Frankly, we’re not sure what difference killing 30 sea lions is going to have, but if that’s what the experts say, then so be it. HSUS, on the other hand, doesn’t have expertise on much besides the “conflict industry.”

So what’s the driving factor?

Is it HSUS naivety? Possibly. As the Daily Astorian astutely puts it, “wildlife management is not for the squeamish or those whose reality was formulated by Walt Disney cartoons of the 1950s.”

Is it a “blame humans first” philosophy? Maybe. HSUS’s problem seems to be that the government is favoring people (who are responsible for 17 percent of the salmon deaths) over sea lions (which are responsible for 2 percent). How “speciesist” of us—even if the seal management is driven in part to protect salmon.

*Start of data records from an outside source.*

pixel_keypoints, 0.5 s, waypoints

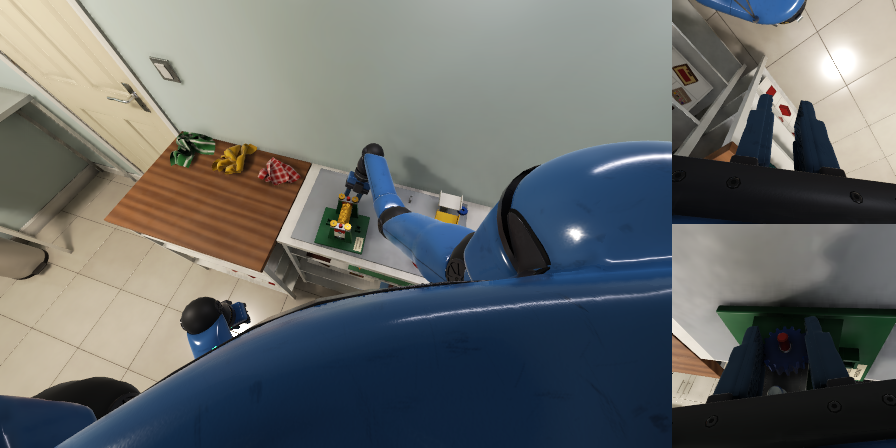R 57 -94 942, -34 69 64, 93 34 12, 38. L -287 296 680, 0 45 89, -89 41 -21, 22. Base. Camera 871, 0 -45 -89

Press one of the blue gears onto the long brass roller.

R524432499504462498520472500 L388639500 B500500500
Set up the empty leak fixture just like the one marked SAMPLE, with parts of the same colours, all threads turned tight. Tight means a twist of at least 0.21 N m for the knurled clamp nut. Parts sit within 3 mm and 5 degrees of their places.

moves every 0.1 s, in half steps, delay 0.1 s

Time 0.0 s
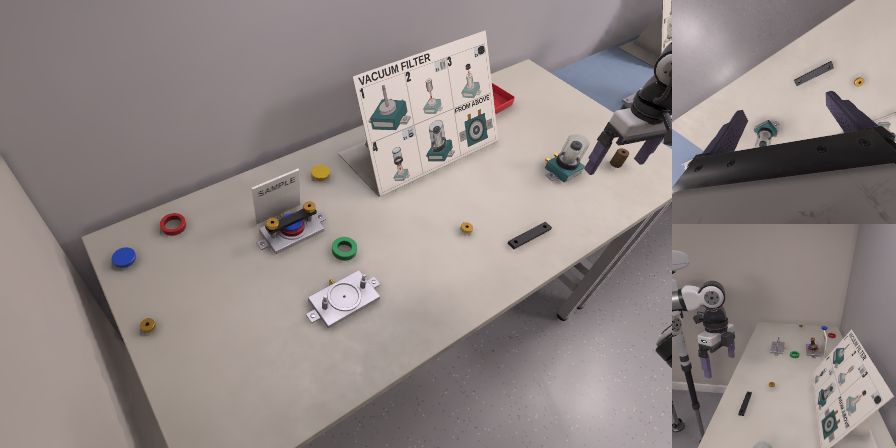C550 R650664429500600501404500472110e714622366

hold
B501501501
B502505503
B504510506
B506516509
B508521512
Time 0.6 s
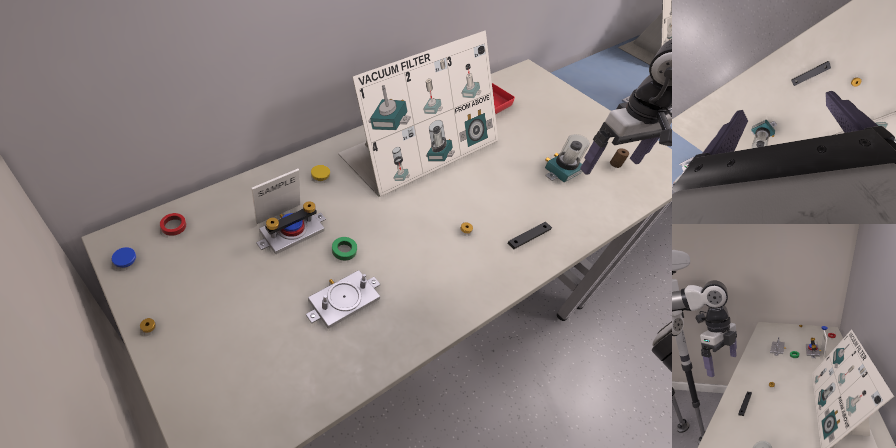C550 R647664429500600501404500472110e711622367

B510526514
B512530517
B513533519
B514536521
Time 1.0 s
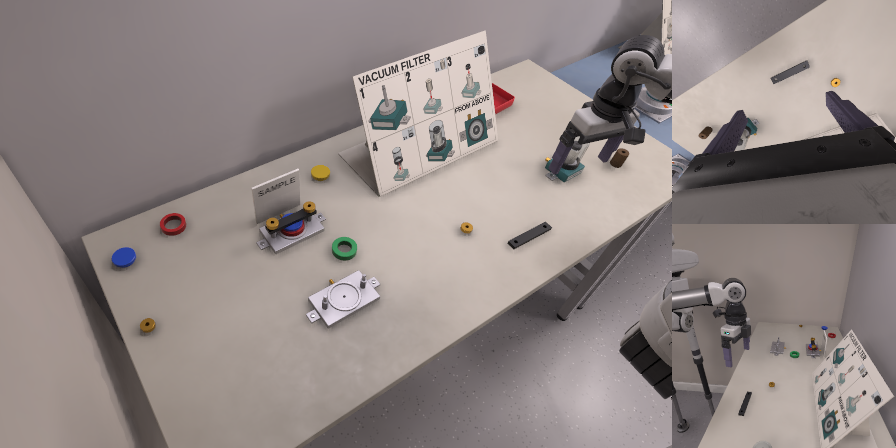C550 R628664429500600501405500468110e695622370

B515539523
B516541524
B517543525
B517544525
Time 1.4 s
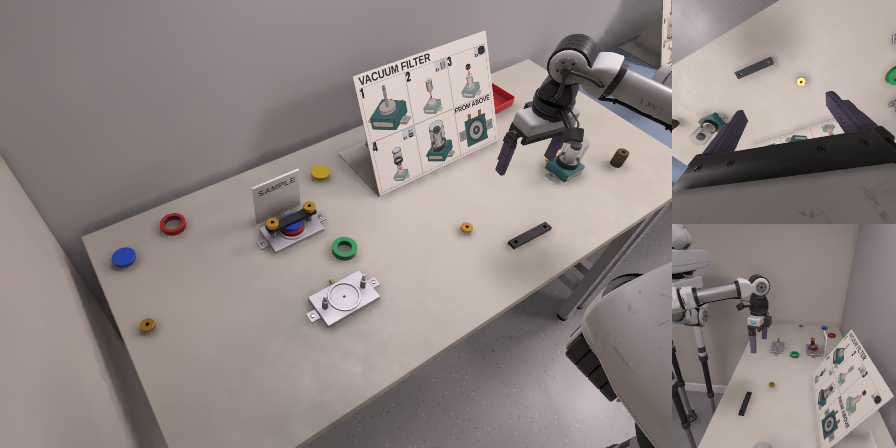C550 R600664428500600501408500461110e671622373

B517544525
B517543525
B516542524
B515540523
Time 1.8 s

Or is it to make hay out of a non-issue, keeping HSUS in the media and ginning up another potential fundraising pitch?

Ah, of course. Perhaps it’s a modified form of Occam’s razor—when in doubt, the option that involves HSUS raising more money is the most likely.  HSUS raises plenty of money off of seals. Salmon, however, don’t quite have the same wallet-opening draw. Even if you call them “sea kittens.”

They don’t call HSUS a “factory fundraising” machine for nothing. You need to perpetually manufacture controversy to keep the dollars flowing in. After all, 50 lawyers don’t just pay for themselves.